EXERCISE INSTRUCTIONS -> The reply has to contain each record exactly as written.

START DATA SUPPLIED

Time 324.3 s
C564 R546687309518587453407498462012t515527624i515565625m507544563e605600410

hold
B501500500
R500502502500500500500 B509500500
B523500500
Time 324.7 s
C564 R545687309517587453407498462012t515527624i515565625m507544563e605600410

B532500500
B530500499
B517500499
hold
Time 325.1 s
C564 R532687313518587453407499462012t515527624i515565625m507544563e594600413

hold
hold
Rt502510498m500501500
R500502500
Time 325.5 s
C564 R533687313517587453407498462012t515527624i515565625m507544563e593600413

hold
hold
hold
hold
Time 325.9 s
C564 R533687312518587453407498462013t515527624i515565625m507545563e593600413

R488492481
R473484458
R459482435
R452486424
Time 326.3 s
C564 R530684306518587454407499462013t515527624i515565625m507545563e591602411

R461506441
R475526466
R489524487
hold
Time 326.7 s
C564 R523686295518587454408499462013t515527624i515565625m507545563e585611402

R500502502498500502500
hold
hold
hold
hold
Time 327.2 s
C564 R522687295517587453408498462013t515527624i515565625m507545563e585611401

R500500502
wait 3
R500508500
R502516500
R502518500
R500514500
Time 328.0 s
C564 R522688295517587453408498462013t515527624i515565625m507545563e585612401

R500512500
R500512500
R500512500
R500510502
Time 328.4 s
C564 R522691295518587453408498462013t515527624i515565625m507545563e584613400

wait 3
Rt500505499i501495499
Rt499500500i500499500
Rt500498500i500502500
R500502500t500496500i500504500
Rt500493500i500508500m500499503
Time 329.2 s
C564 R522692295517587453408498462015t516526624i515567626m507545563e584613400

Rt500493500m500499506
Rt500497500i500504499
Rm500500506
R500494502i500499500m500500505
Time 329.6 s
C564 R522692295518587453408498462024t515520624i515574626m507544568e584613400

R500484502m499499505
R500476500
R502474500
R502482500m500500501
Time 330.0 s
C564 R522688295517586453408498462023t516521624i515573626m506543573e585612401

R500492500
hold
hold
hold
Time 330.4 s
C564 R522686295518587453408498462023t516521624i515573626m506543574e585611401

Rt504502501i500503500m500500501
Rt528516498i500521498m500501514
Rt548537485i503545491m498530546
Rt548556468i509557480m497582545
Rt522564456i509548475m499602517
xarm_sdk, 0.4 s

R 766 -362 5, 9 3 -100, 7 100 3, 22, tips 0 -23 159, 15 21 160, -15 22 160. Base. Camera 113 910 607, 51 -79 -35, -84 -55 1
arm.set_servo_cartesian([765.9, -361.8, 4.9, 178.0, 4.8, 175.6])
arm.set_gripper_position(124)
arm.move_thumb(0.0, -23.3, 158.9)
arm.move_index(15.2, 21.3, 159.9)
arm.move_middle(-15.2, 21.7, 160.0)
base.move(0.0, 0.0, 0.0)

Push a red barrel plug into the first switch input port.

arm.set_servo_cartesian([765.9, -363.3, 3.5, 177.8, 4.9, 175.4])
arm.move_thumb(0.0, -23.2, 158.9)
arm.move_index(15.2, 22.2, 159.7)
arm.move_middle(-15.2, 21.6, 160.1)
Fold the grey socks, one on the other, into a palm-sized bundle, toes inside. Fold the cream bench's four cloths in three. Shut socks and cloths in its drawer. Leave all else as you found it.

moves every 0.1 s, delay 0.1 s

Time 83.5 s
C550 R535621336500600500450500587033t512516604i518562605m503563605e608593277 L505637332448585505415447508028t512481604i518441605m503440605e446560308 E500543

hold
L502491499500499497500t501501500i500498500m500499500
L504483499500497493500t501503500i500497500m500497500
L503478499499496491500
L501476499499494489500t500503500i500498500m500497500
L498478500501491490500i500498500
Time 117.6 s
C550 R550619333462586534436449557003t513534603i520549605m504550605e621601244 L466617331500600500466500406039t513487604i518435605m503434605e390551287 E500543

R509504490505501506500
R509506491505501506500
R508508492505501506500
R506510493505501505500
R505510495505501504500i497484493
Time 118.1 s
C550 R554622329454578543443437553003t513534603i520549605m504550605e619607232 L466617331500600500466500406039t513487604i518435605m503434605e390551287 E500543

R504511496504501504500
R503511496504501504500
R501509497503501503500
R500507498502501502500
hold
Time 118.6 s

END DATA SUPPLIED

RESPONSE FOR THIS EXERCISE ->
Time 324.3 s
C564 R546687309518587453407498462012t515527624i515565625m507544563e605600410

hold
B501500500
R500502502500500500500 B509500500
B523500500
Time 324.7 s
C564 R545687309517587453407498462012t515527624i515565625m507544563e605600410

B532500500
B530500499
B517500499
hold
Time 325.1 s
C564 R532687313518587453407499462012t515527624i515565625m507544563e594600413

hold
hold
Rt502510498m500501500
R500502500
Time 325.5 s
C564 R533687313517587453407498462012t515527624i515565625m507544563e593600413

hold
hold
hold
hold
Time 325.9 s
C564 R533687312518587453407498462013t515527624i515565625m507545563e593600413

R488492481
R473484458
R459482435
R452486424
Time 326.3 s
C564 R530684306518587454407499462013t515527624i515565625m507545563e591602411

R461506441
R475526466
R489524487
hold
Time 326.7 s
C564 R523686295518587454408499462013t515527624i515565625m507545563e585611402

R500502502498500502500
hold
hold
hold
hold
Time 327.2 s
C564 R522687295517587453408498462013t515527624i515565625m507545563e585611401

R500500502
wait 3
R500508500
R502516500
R502518500
R500514500
Time 328.0 s
C564 R522688295517587453408498462013t515527624i515565625m507545563e585612401

R500512500
R500512500
R500512500
R500510502
Time 328.4 s
C564 R522691295518587453408498462013t515527624i515565625m507545563e584613400

wait 3
Rt500505499i501495499
Rt499500500i500499500
Rt500498500i500502500
R500502500t500496500i500504500
Rt500493500i500508500m500499503
Time 329.2 s
C564 R522692295517587453408498462015t516526624i515567626m507545563e584613400

Rt500493500m500499506
Rt500497500i500504499
Rm500500506
R500494502i500499500m500500505
Time 329.6 s
C564 R522692295518587453408498462024t515520624i515574626m507544568e584613400

R500484502m499499505
R500476500
R502474500
R502482500m500500501
Time 330.0 s
C564 R522688295517586453408498462023t516521624i515573626m506543573e585612401

R500492500
hold
hold
hold
Time 330.4 s
C564 R522686295518587453408498462023t516521624i515573626m506543574e585611401

Rt504502501i500503500m500500501
Rt528516498i500521498m500501514
Rt548537485i503545491m498530546
Rt548556468i509557480m497582545
Rt522564456i509548475m499602517
xarm_sdk, 0.4 s

R 766 -362 5, 9 3 -100, 7 100 3, 22, tips 0 -23 159, 15 21 160, -15 22 160. Base. Camera 113 910 607, 51 -79 -35, -84 -55 1
arm.set_servo_cartesian([765.9, -361.8, 4.9, 178.0, 4.8, 175.6])
arm.set_gripper_position(124)
arm.move_thumb(0.0, -23.3, 158.9)
arm.move_index(15.2, 21.3, 159.9)
arm.move_middle(-15.2, 21.7, 160.0)
base.move(0.0, 0.0, 0.0)

Push a red barrel plug into the first switch input port.

arm.set_servo_cartesian([765.9, -363.3, 3.5, 177.8, 4.9, 175.4])
arm.move_thumb(0.0, -23.2, 158.9)
arm.move_index(15.2, 22.2, 159.7)
arm.move_middle(-15.2, 21.6, 160.1)
Fold the grey socks, one on the other, into a palm-sized bundle, toes inside. Fold the cream bench's four cloths in three. Shut socks and cloths in its drawer. Leave all else as you found it.

moves every 0.1 s, delay 0.1 s

Time 83.5 s
C550 R535621336500600500450500587033t512516604i518562605m503563605e608593277 L505637332448585505415447508028t512481604i518441605m503440605e446560308 E500543

hold
L502491499500499497500t501501500i500498500m500499500
L504483499500497493500t501503500i500497500m500497500
L503478499499496491500
L501476499499494489500t500503500i500498500m500497500
L498478500501491490500i500498500
Time 117.6 s
C550 R550619333462586534436449557003t513534603i520549605m504550605e621601244 L466617331500600500466500406039t513487604i518435605m503434605e390551287 E500543

R509504490505501506500
R509506491505501506500
R508508492505501506500
R506510493505501505500
R505510495505501504500i497484493
Time 118.1 s
C550 R554622329454578543443437553003t513534603i520549605m504550605e619607232 L466617331500600500466500406039t513487604i518435605m503434605e390551287 E500543

R504511496504501504500
R503511496504501504500
R501509497503501503500
R500507498502501502500
hold
Time 118.6 s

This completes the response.